Definito da alcuni anarchico, in realtà non si era mai adattato alla modernità, amava la sua Maremma che abbandonò nel 1954 per andare a Milano. Si lasciò alle spalle la terra dei minatori e dei braccianti, i piccoli intellettuali della sua Grosseto per arrivare nel capoluogo lombardo che incarnava come poche altre realtà il boom economico e la nascita del consumismo che Bianciardi narrerà nel famoso romanzo La vita agra, da cui Carlo Lizzani trasse nel 1964 un film con Ugo Tognazzi e Giovanna Ralli. Il passato dello scrittore era la guerra fatta al fianco degli inglesi risalendo la penisola, un insegnamento di filosofia, le montagne di libri divorate. E nel 1966 aveva un curriculum del tutto anomalo: assunto e poi licenziato (per “scarso rendimento”) dalla casa editrice Feltrinelli, il rifiuto di una collaborazione fissa al “Corriere della sera” preferendo “il Giorno”, quotidiano fondato da Enrico Mattei, giornale sostenitore del centrosinistra, e il settimanale ABC, rotocalco in bianco e nero sostenitore delle battaglie sociali dell’epoca, fra cui il divorzio, la rivoluzione sessuale, senza disdegnare la cronaca rosa, il gossip di quei tempi e un paginone centrale con “peccaminose” soubrette in bikini… Bianciardi visse la sua Bohème con Maria, la compagna con la quale si stabilì in una casa di ringhiera a due passi dal bar Giamaica, a Brera.
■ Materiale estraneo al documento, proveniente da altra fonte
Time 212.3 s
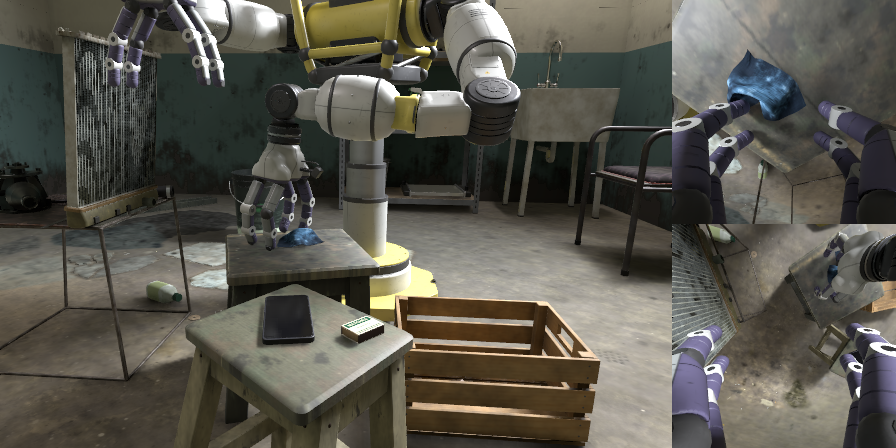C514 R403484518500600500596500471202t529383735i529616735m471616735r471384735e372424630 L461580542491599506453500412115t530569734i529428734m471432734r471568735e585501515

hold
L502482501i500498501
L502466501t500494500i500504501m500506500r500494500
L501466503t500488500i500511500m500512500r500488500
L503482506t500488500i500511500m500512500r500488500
Quando il suo romanzo principale riscosse successo, lui non si compiacque, affermò che il succcesso per lui era solo il participio passato di succedere…
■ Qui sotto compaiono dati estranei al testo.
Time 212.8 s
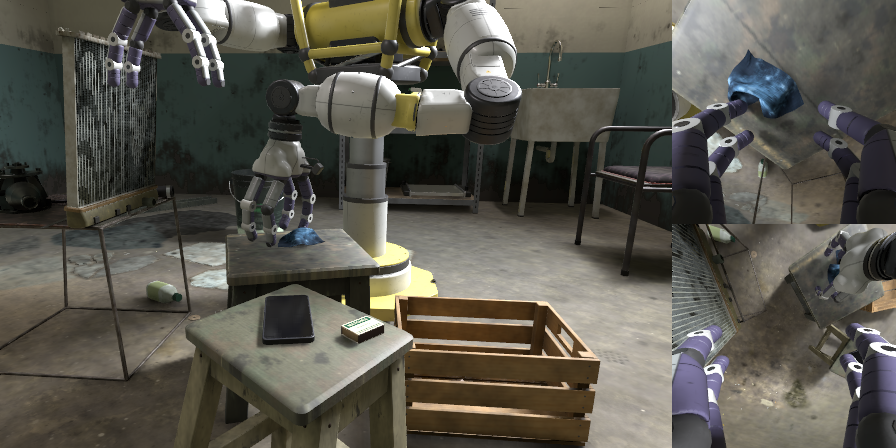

Su ABC pubblicò con Carlo Cassola una inchiesta sui minatori della Maremma (proprio a ridosso della morte di 43 minatori per il crollo di una miniera), ma anche tanti articoli. Fra tanto materiale, la casa editrice Neri Pozza ha pubblicato un’inchiesta in sei puntate con la quale intendeva avviare i giovani, specie quelli “particolarmente privi di talento”, alla carriera intellettuale. In questo libretto spassoso, Non leggete i libri, fateveli raccontare, Bianciardi ironicamente riprende tutti i tic dell’ambiente intellettuale progressista milanese e li amalgama facendo una caricatura dell’intellettuale integrato. Suggerisce i vestiti, gli intercalari, come conversare nei salotti, che gusti vantare e quali deprecare, perché rimanere vaghi in politica, e di no leggere libri, “ce ne sono troppi”, facendosi raccontare le trame, tutt’al più. Ma avere giudizi differenziati sui costumi sessuali a seconda dell’interlocutore, mostrandosi sempre fresco e scattante, pronto a marcare i colleghi a uomo o a zona, come nel calcio. Un tipo, insomma, che non ha padroni ma li cerca.
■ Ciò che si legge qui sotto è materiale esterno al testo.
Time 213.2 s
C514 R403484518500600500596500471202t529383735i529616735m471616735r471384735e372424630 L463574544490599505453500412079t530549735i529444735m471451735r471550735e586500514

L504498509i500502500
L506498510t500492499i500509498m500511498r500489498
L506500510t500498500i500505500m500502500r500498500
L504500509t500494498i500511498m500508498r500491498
Il manuale affronta anche altri argomenti come la scelta dei luoghi di vacanza e con chi andarci, chi sposare e perché, come si diventa intellettuale ecc.. Fu abbandonato dalla sua compagna, che andò in un’altra città con il loro bambino, dopo che anni prima lui aveva lasciato la propria moglie e due figlioletti a Grosseto. Deluso dalla vita e dall’Italia moderna, trovò consolazione, troppa, nella grappa e così, morì solo, in un letto dell’ospedale San Carlo, a Milano. Era il 1971, Bianciardi aveva 49 anni.
*Non leggete i libri, fateveli raccontare, di Luciano Bianciardi, Neri Pozza ed., pagg. 107, euro 13,50 (inotrudzione di Pino Corrias)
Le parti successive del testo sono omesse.